I asked the five year old what he wanted to do today because he had already spent much of the morning in passive aggressive pursuits, locking the baby out of my room, hitting the dog with a pillow, slowly pushing things off the couch. I wanted to send him outside when the baby went down for a nap but he said he wanted “to learn,” which meant I’d have to teach.
Teaching is a challenge for me because I have to slow down and explain the things I take for granted, and its hard to muster the same enthusiasm for teaching the fifth child I felt in teaching the first. He’s not a quick learner; I rarely see improvement from one lesson to the next. Every day, the same letters, the same sounds, and somehow it’s as if he’s never seen them before. Still you can’t turn down a child who requests to learn–even if he has no idea what he wants to be taught.
So we drew ants and the letter A, wrote the word ant, then went outside to find some real ones. And then he was ready to be done learning–skipping off happily outside to other pursuits that he could trick himself into believing were not “learning” activities.
I’ve been taking the older boys with me when I run. They can be a bit like aerosol cans when they come home from school, contents under pressure, ready to vaporize when pressed. We all do better with some sport, not unlike puppies that need a walk every day in order to be tame, but wrestling season is over, and soccer is not every day, and we have no wood to chop nor barns that need raising, so we have to fabricate reasons to exhaust ourselves.
We walk and do push-ups at intervals, then sometimes “fartleks,” where you run 30 seconds, walk 30, run 60, walk 60 and so forth. It’s better than expecting them to participate in a long slow run with a distant foreseeable end. They like having short-term completable goals, and after even a brief sprint, walking always feels like a reward.
The first couple of times I took only the more sedentary of the two older boys, and he was overwhelmed by trying to manage his film scores on the Ipod I let him bring as a bribe. The next time we left the Ipods at home, which was a minor sacrifice for me because I’m in the thick of listening to Middlemarch on Audible, and I treasure the time to listen to it.
But this particular boy is such a good companion really. He’s quiet and observant. He makes no demands on your attention but still exudes the pleasant warmth of being in good company. At times I’ve worried that he may never leave home, but I’ve come to accept that possibility as a good thing.
Teaching my kids and letting them exercise with me may not sound like champion feats of motherhood, but I believe they are works of God in response to my prayers that he soften me. Giving up writing time to teach another to write, and my solitude in exercise so that others can have some peace–these really are ways in which walls I’ve built around myself are becoming more transparent.
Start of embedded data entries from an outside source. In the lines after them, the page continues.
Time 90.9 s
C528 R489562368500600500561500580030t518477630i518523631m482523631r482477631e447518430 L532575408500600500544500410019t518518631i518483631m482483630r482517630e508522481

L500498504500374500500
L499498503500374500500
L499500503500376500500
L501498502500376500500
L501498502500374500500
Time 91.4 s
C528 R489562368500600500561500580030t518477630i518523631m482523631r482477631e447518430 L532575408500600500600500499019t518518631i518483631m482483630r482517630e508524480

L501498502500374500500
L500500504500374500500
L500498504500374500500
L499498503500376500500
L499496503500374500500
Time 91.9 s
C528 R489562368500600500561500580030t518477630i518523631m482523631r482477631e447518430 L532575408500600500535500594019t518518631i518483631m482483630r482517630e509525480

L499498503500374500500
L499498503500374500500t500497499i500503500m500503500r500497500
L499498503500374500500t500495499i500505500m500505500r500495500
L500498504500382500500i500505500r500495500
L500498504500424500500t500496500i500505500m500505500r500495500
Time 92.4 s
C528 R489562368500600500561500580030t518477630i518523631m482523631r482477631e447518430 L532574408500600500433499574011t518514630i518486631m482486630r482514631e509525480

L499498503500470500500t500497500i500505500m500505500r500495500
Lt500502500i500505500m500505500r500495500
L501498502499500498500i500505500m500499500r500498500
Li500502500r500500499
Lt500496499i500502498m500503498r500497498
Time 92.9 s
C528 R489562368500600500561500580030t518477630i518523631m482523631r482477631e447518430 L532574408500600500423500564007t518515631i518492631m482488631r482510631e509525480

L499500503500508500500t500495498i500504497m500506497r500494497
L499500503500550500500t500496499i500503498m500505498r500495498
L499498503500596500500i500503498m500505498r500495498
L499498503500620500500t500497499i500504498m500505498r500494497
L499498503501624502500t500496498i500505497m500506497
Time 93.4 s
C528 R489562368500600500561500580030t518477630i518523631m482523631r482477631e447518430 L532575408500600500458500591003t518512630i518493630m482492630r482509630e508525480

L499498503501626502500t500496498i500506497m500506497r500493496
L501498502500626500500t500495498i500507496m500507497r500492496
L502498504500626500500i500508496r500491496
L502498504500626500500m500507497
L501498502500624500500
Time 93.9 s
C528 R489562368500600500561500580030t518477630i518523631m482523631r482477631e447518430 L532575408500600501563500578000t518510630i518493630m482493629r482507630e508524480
It is the definition of disorder to ask for and offer cheap grace, while ignoring the seriousness of the tasks that God so clearly put in my path. The prayers I ask for do no good if I never soil my hands in uprooting the fronds of narcissism that are woven throughout my life. The ego can be an invasive species capable of multiplying under the surface even throughout a long dormant season. It, too, can be a wounded survivor, springing up alongside all our hopes for a new season. Find the root and weed it out. Usually it’s not what I think it’s going to be.
But the outcome, of course–OF COURSE–is pure joy. The ego isolates and is never satisfied. The Spirit of God embraces and is never disappointed.